I’m running an event-sourced system with ~300 million entities, and I’m persisting events using the R2DBC plugin. In the log, I’m getting frequent messages that indicate unexpectedly long DB operations, e.g.
insert [Variant|1_d91439d5261ba186ddc0ddf2e3351291_9502fb2b89cb53c3ef24aed51ca09994] - getConnection took [464194] µs
insert [Variant|1_cff35e4413aceb4de82fe113f755451c_b42d35106898db1d2ecd262649c69f23] - DB call completed [2023-08-07T22:02:15.866209Z] in [1213377] µs
select eventsByPersistenceId [Parent|1_35bd1a5323e49022a8cca07e8e21e1f2] - Selected [2] rows in [1310022] µs
select highest seqNr [Parent|1_b2b064e73a2b764b895b5718a93745d1] - Selected [1] rows in [780619] µs
The high latency doesn’t seem to be related to the DB server: p99 latency there is below 1ms.
So, this has to be client-side, right? What exactly is happening? Is it something like the (completed) Future
s containing the results from the DB are not being scheduled to run on the CPU soon enough?
I’m running the Starvation Detector on all of the relevant dispatchers, and I do get the occasional warning, e.g.
Exceedingly long scheduling time on ExecutionContext Dispatcher[command-hub.dispatchers.persistence]. Starvation detector task was only executed after 499 ms which is longer than the warning threshold of 100 milliseconds. This might be a sign of thread, CPU, or dispatcher starvation. This can be caused by blocking calls, CPU overload, GC, or overlong work units.

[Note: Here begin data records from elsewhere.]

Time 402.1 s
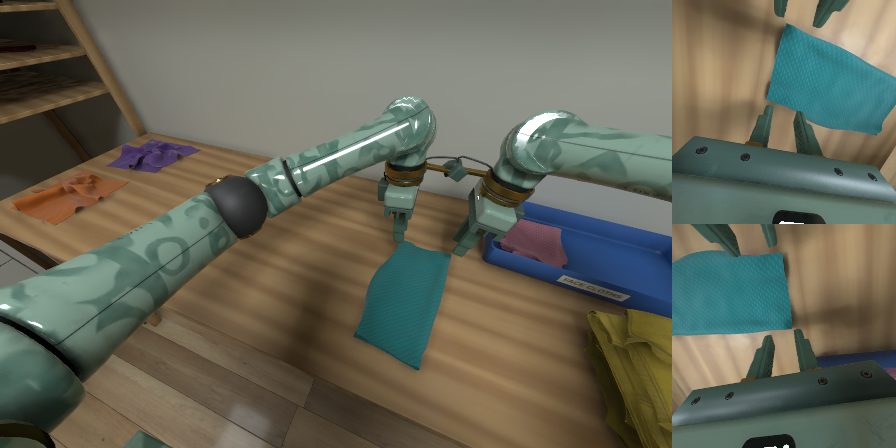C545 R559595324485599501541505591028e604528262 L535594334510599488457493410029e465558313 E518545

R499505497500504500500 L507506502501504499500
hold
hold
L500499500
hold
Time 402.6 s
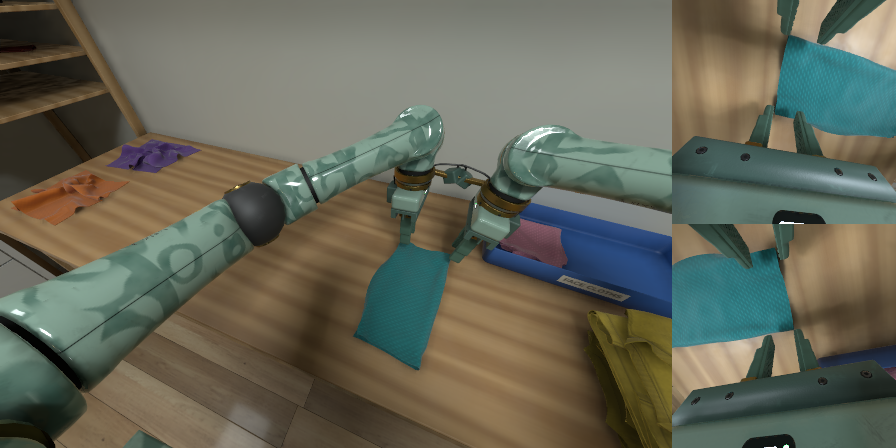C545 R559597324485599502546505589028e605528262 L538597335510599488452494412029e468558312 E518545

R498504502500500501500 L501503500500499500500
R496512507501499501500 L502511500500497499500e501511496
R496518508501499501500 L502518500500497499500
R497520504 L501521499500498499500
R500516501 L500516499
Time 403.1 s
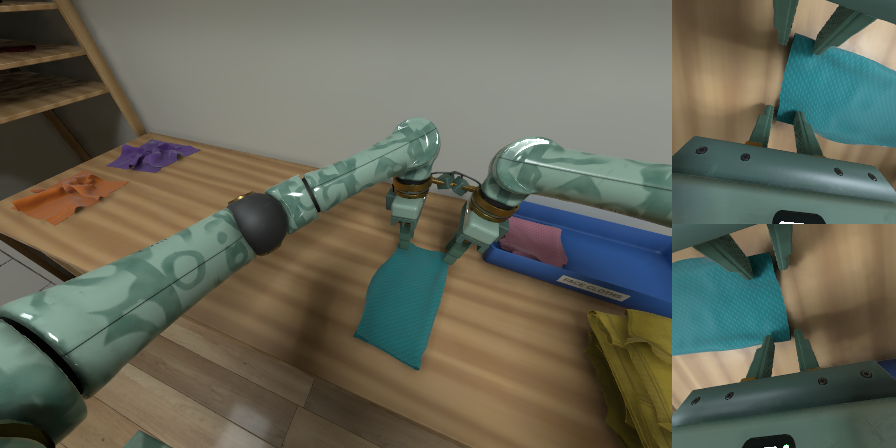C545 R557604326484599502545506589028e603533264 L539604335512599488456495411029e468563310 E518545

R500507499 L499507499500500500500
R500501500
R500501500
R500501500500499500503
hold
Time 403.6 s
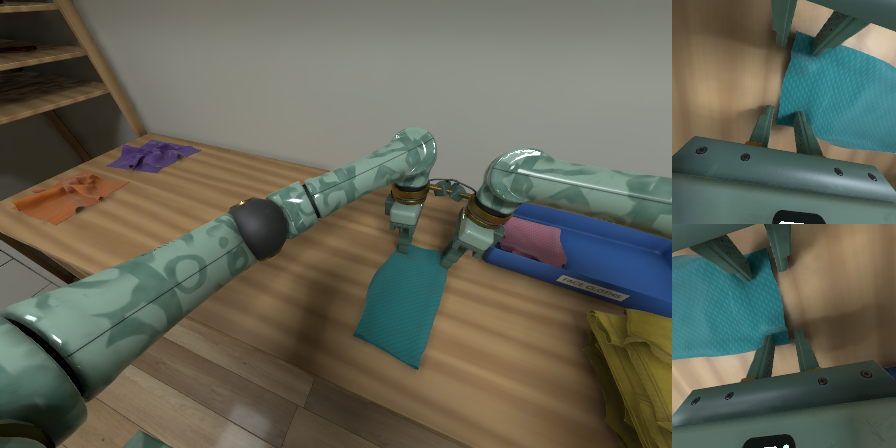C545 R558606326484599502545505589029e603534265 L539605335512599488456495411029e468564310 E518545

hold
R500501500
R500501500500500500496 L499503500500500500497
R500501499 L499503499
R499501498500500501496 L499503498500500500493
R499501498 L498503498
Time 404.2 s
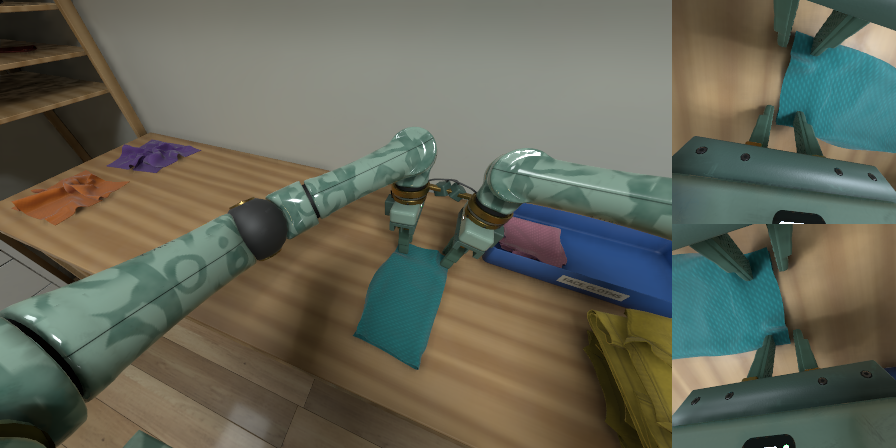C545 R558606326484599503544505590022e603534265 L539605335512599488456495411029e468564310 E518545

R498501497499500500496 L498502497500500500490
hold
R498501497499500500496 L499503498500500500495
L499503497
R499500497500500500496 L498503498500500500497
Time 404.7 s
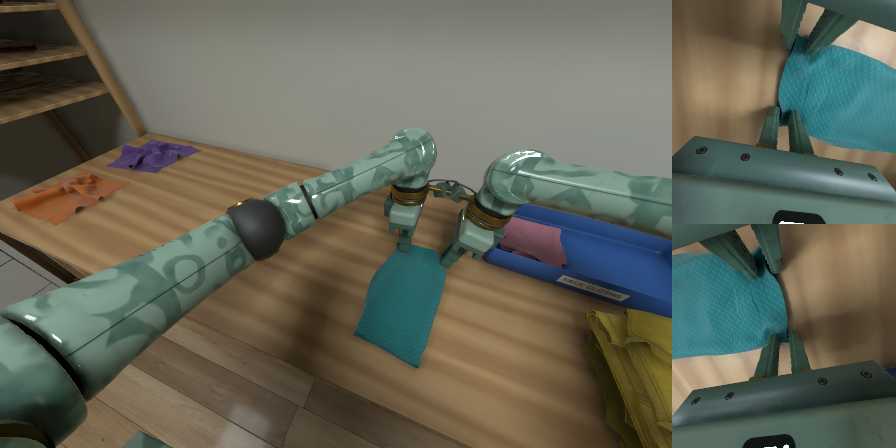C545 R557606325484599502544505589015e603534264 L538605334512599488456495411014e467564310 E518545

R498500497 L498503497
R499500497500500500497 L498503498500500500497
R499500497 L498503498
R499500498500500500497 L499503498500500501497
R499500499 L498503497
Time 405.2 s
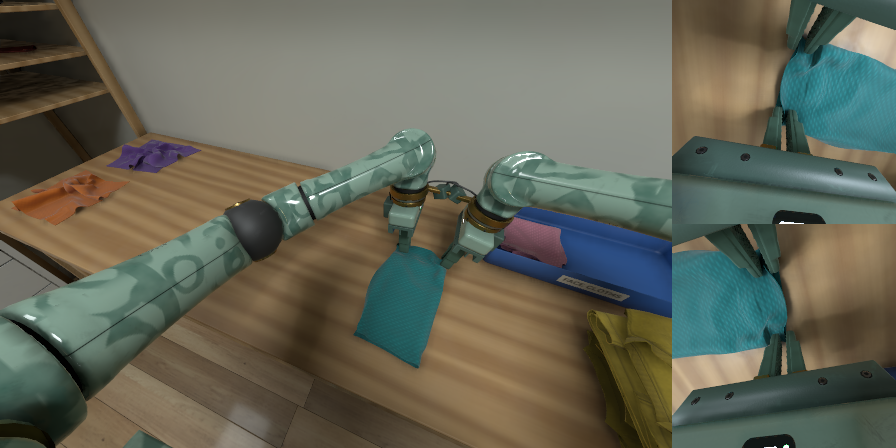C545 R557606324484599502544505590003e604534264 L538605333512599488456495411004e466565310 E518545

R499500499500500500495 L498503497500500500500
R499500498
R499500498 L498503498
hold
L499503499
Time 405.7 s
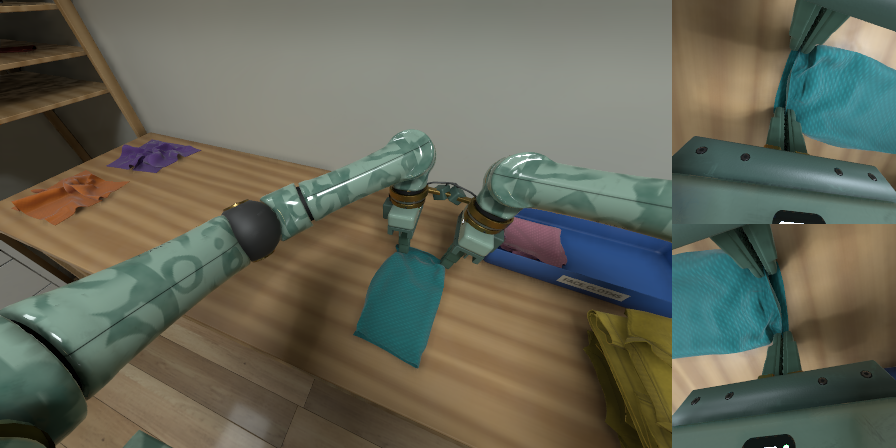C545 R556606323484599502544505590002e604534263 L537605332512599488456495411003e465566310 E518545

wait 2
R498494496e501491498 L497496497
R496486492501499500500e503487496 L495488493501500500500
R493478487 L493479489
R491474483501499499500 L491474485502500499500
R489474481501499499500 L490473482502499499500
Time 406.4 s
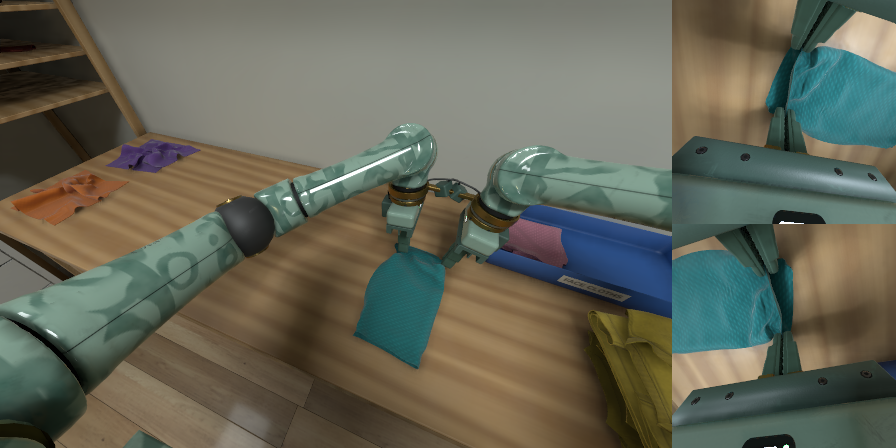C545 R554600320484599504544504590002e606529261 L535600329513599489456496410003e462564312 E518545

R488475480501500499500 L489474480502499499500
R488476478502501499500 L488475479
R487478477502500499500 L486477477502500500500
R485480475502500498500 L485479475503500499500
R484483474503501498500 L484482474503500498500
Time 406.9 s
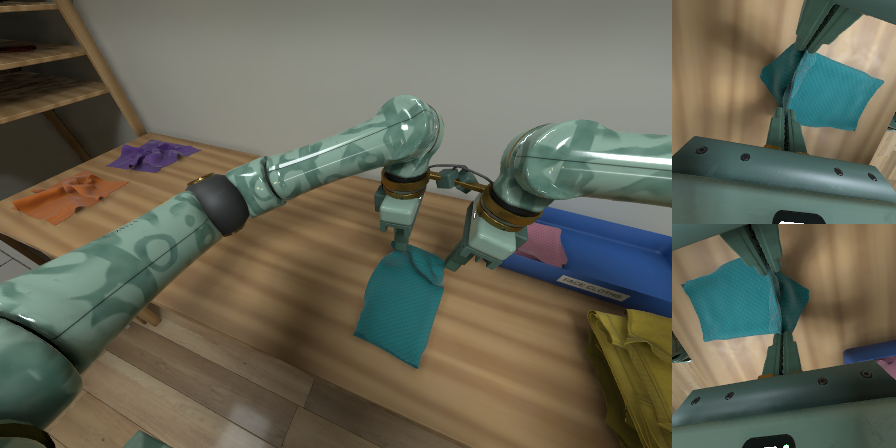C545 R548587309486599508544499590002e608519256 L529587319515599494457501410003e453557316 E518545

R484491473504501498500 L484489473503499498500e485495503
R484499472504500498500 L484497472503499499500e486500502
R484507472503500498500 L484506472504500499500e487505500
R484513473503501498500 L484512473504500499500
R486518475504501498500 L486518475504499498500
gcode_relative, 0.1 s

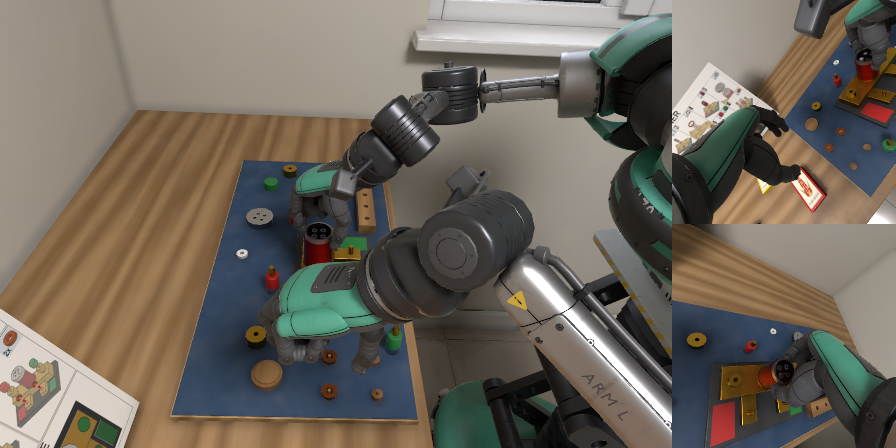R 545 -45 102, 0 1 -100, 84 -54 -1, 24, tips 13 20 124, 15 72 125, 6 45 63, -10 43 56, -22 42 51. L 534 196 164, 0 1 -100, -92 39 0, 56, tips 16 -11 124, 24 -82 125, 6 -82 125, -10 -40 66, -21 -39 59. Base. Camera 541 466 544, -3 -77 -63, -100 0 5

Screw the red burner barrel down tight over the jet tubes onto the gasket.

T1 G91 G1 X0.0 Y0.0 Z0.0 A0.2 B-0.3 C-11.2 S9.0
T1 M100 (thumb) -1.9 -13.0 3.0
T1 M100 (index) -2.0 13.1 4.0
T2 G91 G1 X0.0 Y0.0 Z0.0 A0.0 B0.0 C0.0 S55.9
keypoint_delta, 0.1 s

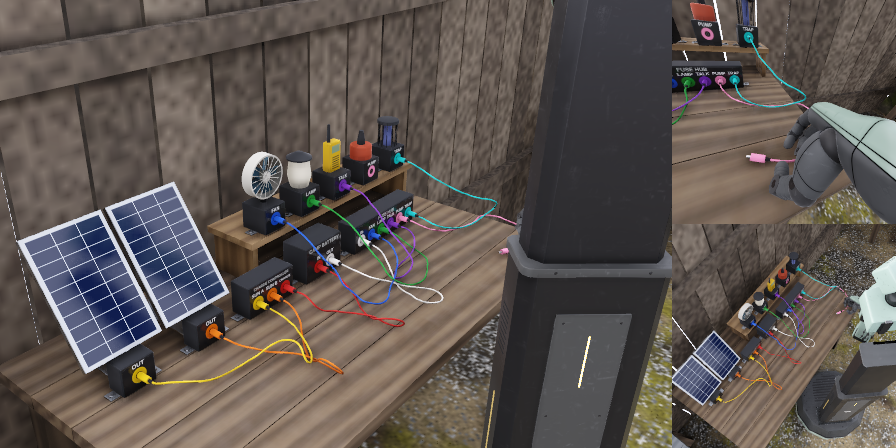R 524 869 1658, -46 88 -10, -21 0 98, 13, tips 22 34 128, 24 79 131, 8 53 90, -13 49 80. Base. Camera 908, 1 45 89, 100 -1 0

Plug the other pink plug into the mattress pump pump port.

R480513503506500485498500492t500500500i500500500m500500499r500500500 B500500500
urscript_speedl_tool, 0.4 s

Among those 4 causes, this seems like CPU overload, because I’ve been pretty careful to avoid the other 3. In situations like these, is the solution to either a) throw more compute resources at the problem, or b) decrease parallelism to a level that the current compute resources can handle?
I guess I’m using this post as a sounding board for my own conclusion. But also, maybe I’m missing something or am flat-out wrong. Any insight is appreciated.